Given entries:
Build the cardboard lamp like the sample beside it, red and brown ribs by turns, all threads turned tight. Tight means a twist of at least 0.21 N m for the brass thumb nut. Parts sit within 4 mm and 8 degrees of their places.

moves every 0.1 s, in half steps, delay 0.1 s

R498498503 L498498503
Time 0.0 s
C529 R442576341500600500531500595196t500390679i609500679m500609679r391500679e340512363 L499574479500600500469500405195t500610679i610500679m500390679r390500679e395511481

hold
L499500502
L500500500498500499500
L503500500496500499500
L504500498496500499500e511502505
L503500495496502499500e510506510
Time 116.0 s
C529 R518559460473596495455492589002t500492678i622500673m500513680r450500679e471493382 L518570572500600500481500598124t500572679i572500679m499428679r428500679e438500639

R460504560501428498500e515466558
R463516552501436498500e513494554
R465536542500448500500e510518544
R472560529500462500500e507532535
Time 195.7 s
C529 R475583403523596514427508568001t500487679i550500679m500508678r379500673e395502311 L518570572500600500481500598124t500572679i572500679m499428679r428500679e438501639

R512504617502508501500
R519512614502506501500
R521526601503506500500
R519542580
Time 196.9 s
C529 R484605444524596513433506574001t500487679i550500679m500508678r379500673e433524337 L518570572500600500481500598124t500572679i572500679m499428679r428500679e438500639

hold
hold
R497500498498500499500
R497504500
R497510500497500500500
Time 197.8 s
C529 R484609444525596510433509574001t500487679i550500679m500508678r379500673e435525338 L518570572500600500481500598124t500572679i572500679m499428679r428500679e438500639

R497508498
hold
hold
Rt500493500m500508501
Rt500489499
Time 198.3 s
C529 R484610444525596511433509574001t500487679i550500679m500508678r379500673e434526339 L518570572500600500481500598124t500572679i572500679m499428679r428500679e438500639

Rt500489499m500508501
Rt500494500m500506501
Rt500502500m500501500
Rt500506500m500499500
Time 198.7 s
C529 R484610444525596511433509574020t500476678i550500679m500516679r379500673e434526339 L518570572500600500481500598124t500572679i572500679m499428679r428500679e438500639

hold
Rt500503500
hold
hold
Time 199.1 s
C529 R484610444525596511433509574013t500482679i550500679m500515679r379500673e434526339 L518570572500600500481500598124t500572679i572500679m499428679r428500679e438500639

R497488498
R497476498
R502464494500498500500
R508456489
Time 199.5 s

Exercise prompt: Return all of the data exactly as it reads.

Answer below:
Build the cardboard lamp like the sample beside it, red and brown ribs by turns, all threads turned tight. Tight means a twist of at least 0.21 N m for the brass thumb nut. Parts sit within 4 mm and 8 degrees of their places.

moves every 0.1 s, in half steps, delay 0.1 s

R498498503 L498498503
Time 0.0 s
C529 R442576341500600500531500595196t500390679i609500679m500609679r391500679e340512363 L499574479500600500469500405195t500610679i610500679m500390679r390500679e395511481

hold
L499500502
L500500500498500499500
L503500500496500499500
L504500498496500499500e511502505
L503500495496502499500e510506510
Time 116.0 s
C529 R518559460473596495455492589002t500492678i622500673m500513680r450500679e471493382 L518570572500600500481500598124t500572679i572500679m499428679r428500679e438500639

R460504560501428498500e515466558
R463516552501436498500e513494554
R465536542500448500500e510518544
R472560529500462500500e507532535
Time 195.7 s
C529 R475583403523596514427508568001t500487679i550500679m500508678r379500673e395502311 L518570572500600500481500598124t500572679i572500679m499428679r428500679e438501639

R512504617502508501500
R519512614502506501500
R521526601503506500500
R519542580
Time 196.9 s
C529 R484605444524596513433506574001t500487679i550500679m500508678r379500673e433524337 L518570572500600500481500598124t500572679i572500679m499428679r428500679e438500639

hold
hold
R497500498498500499500
R497504500
R497510500497500500500
Time 197.8 s
C529 R484609444525596510433509574001t500487679i550500679m500508678r379500673e435525338 L518570572500600500481500598124t500572679i572500679m499428679r428500679e438500639

R497508498
hold
hold
Rt500493500m500508501
Rt500489499
Time 198.3 s
C529 R484610444525596511433509574001t500487679i550500679m500508678r379500673e434526339 L518570572500600500481500598124t500572679i572500679m499428679r428500679e438500639

Rt500489499m500508501
Rt500494500m500506501
Rt500502500m500501500
Rt500506500m500499500
Time 198.7 s
C529 R484610444525596511433509574020t500476678i550500679m500516679r379500673e434526339 L518570572500600500481500598124t500572679i572500679m499428679r428500679e438500639

hold
Rt500503500
hold
hold
Time 199.1 s
C529 R484610444525596511433509574013t500482679i550500679m500515679r379500673e434526339 L518570572500600500481500598124t500572679i572500679m499428679r428500679e438500639

R497488498
R497476498
R502464494500498500500
R508456489
Time 199.5 s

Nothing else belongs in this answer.